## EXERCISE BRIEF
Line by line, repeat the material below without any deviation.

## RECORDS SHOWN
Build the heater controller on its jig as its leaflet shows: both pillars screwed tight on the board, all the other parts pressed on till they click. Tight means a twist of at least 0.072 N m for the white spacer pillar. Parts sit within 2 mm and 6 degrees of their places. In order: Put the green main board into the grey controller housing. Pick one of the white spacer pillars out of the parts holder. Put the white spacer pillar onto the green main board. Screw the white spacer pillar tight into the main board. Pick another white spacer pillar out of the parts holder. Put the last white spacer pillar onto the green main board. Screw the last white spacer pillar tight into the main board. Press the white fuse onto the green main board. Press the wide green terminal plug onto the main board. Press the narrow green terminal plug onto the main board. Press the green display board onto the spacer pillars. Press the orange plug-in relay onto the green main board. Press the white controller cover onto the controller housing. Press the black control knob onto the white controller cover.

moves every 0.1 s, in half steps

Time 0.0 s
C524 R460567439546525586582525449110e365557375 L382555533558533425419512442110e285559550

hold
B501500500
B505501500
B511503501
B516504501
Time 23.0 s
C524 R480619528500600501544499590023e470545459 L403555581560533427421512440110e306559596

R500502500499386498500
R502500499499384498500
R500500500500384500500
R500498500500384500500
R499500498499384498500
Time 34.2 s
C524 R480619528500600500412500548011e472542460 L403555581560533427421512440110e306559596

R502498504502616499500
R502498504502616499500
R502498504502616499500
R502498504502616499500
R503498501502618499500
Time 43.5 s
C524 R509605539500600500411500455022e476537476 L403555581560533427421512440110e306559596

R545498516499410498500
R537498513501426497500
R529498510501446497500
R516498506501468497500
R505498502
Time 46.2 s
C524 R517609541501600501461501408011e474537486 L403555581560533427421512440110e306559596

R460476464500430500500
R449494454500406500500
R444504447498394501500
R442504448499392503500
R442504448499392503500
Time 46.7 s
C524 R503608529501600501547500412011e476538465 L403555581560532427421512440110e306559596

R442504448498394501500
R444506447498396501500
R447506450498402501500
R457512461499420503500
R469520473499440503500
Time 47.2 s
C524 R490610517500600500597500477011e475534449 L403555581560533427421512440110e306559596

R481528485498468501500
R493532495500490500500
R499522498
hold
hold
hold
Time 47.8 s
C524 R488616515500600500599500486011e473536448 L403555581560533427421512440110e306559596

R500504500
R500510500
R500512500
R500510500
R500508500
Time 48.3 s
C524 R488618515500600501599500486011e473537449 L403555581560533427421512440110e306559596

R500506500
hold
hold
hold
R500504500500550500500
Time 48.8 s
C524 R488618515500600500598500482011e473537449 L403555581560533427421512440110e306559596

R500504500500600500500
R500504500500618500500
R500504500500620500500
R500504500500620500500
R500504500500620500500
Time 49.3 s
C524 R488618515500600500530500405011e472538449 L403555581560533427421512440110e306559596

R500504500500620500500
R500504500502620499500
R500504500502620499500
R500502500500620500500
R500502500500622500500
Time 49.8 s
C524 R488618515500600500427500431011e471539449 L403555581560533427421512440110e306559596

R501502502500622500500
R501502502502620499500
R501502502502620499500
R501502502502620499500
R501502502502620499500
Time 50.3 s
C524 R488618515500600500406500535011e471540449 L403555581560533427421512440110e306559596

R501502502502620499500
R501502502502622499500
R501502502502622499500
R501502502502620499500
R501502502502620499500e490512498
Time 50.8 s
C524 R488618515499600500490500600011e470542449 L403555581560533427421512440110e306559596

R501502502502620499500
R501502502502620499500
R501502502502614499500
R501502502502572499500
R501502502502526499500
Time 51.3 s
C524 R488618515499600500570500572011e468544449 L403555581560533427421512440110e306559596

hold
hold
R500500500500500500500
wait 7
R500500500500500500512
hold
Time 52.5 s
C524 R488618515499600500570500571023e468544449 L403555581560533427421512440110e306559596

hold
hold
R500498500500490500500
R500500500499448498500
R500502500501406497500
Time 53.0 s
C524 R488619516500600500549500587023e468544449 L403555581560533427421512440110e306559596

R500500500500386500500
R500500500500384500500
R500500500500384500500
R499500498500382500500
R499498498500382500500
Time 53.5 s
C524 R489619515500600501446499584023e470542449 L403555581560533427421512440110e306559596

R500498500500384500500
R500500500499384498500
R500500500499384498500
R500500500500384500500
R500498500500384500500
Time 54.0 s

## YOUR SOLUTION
Build the heater controller on its jig as its leaflet shows: both pillars screwed tight on the board, all the other parts pressed on till they click. Tight means a twist of at least 0.072 N m for the white spacer pillar. Parts sit within 2 mm and 6 degrees of their places. In order: Put the green main board into the grey controller housing. Pick one of the white spacer pillars out of the parts holder. Put the white spacer pillar onto the green main board. Screw the white spacer pillar tight into the main board. Pick another white spacer pillar out of the parts holder. Put the last white spacer pillar onto the green main board. Screw the last white spacer pillar tight into the main board. Press the white fuse onto the green main board. Press the wide green terminal plug onto the main board. Press the narrow green terminal plug onto the main board. Press the green display board onto the spacer pillars. Press the orange plug-in relay onto the green main board. Press the white controller cover onto the controller housing. Press the black control knob onto the white controller cover.

moves every 0.1 s, in half steps

Time 0.0 s
C524 R460567439546525586582525449110e365557375 L382555533558533425419512442110e285559550

hold
B501500500
B505501500
B511503501
B516504501
Time 23.0 s
C524 R480619528500600501544499590023e470545459 L403555581560533427421512440110e306559596

R500502500499386498500
R502500499499384498500
R500500500500384500500
R500498500500384500500
R499500498499384498500
Time 34.2 s
C524 R480619528500600500412500548011e472542460 L403555581560533427421512440110e306559596

R502498504502616499500
R502498504502616499500
R502498504502616499500
R502498504502616499500
R503498501502618499500
Time 43.5 s
C524 R509605539500600500411500455022e476537476 L403555581560533427421512440110e306559596

R545498516499410498500
R537498513501426497500
R529498510501446497500
R516498506501468497500
R505498502
Time 46.2 s
C524 R517609541501600501461501408011e474537486 L403555581560533427421512440110e306559596

R460476464500430500500
R449494454500406500500
R444504447498394501500
R442504448499392503500
R442504448499392503500
Time 46.7 s
C524 R503608529501600501547500412011e476538465 L403555581560532427421512440110e306559596

R442504448498394501500
R444506447498396501500
R447506450498402501500
R457512461499420503500
R469520473499440503500
Time 47.2 s
C524 R490610517500600500597500477011e475534449 L403555581560533427421512440110e306559596

R481528485498468501500
R493532495500490500500
R499522498
hold
hold
hold
Time 47.8 s
C524 R488616515500600500599500486011e473536448 L403555581560533427421512440110e306559596

R500504500
R500510500
R500512500
R500510500
R500508500
Time 48.3 s
C524 R488618515500600501599500486011e473537449 L403555581560533427421512440110e306559596

R500506500
hold
hold
hold
R500504500500550500500
Time 48.8 s
C524 R488618515500600500598500482011e473537449 L403555581560533427421512440110e306559596

R500504500500600500500
R500504500500618500500
R500504500500620500500
R500504500500620500500
R500504500500620500500
Time 49.3 s
C524 R488618515500600500530500405011e472538449 L403555581560533427421512440110e306559596

R500504500500620500500
R500504500502620499500
R500504500502620499500
R500502500500620500500
R500502500500622500500
Time 49.8 s
C524 R488618515500600500427500431011e471539449 L403555581560533427421512440110e306559596

R501502502500622500500
R501502502502620499500
R501502502502620499500
R501502502502620499500
R501502502502620499500
Time 50.3 s
C524 R488618515500600500406500535011e471540449 L403555581560533427421512440110e306559596

R501502502502620499500
R501502502502622499500
R501502502502622499500
R501502502502620499500
R501502502502620499500e490512498
Time 50.8 s
C524 R488618515499600500490500600011e470542449 L403555581560533427421512440110e306559596

R501502502502620499500
R501502502502620499500
R501502502502614499500
R501502502502572499500
R501502502502526499500
Time 51.3 s
C524 R488618515499600500570500572011e468544449 L403555581560533427421512440110e306559596

hold
hold
R500500500500500500500
wait 7
R500500500500500500512
hold
Time 52.5 s
C524 R488618515499600500570500571023e468544449 L403555581560533427421512440110e306559596

hold
hold
R500498500500490500500
R500500500499448498500
R500502500501406497500
Time 53.0 s
C524 R488619516500600500549500587023e468544449 L403555581560533427421512440110e306559596

R500500500500386500500
R500500500500384500500
R500500500500384500500
R499500498500382500500
R499498498500382500500
Time 53.5 s
C524 R489619515500600501446499584023e470542449 L403555581560533427421512440110e306559596

R500498500500384500500
R500500500499384498500
R500500500499384498500
R500500500500384500500
R500498500500384500500
Time 54.0 s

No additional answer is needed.